There was an ear splitting crash as a van hit us driver's side first, sending the truck flipping over itself. Dempsey was silent immediately as the windshield shattered, raining glass down on us. Metal ground on metal and something in my arm felt like it snapped and my chest felt crushed. My seatbelt was a blade in my shoulder. Jill Scott on the radio turned to static and the pine air freshener landed in my lap, split in two ragged pieces. I was flipping and spinning and thumping and constantly in motion.

The car stopped. It had landed upside down, so I was suspended. My arm felt twisted and wrong, and when I tried to move it, I screamed in pain. The car's gasoline dripped onto the asphalt as I felt tears on my face; I tried to free myself but couldn't. There was a siren somewhere. Someone was running towards me.

I looked frantically towards my brother. "Dempsey! Dempsey!" But he wasn't there. The driver's seat was empty. It's like he'd never been there at all.

Then the car's engine exploded.


I woke up, taking in a heaving breath as I shot up to a sitting position.
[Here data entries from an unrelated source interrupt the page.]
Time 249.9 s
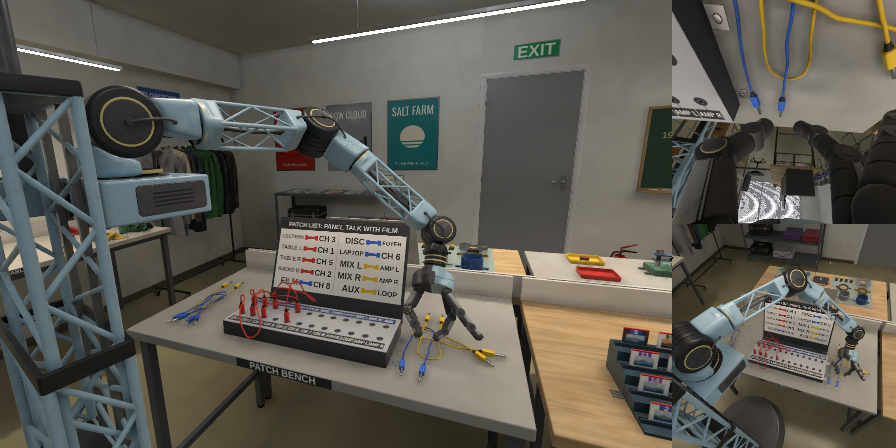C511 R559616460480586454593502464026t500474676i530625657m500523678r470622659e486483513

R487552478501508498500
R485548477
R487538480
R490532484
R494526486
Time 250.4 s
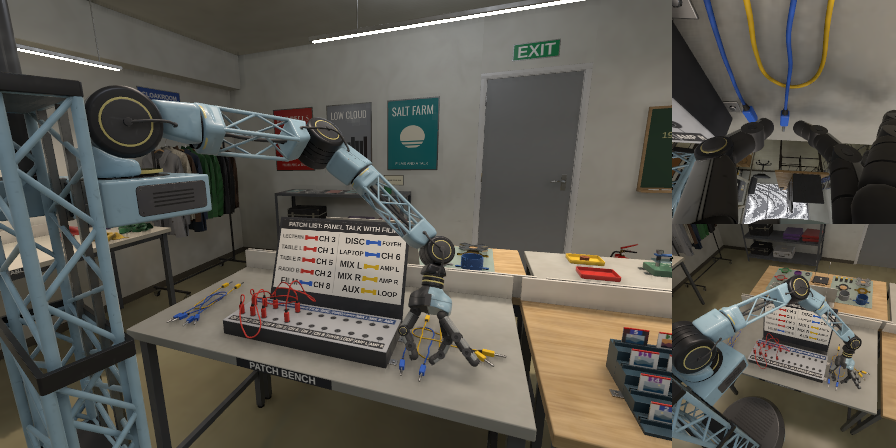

Sweat beaded on my forehead and tears were dried on my cheeks; voices sounded downstairs, muffled. A glance toward the window told me it was likely afternoon by now and a glance down at myself told me that was a dream and only a dream. I could feel my heart like a jackhammer in my chest.

My eyes narrowed.

There was something on my arm I'd never seen before.

It was a scar running down my forearm, pink and fleshy, as if it hadn't completely healed yet, and it hadn't been there yesterday.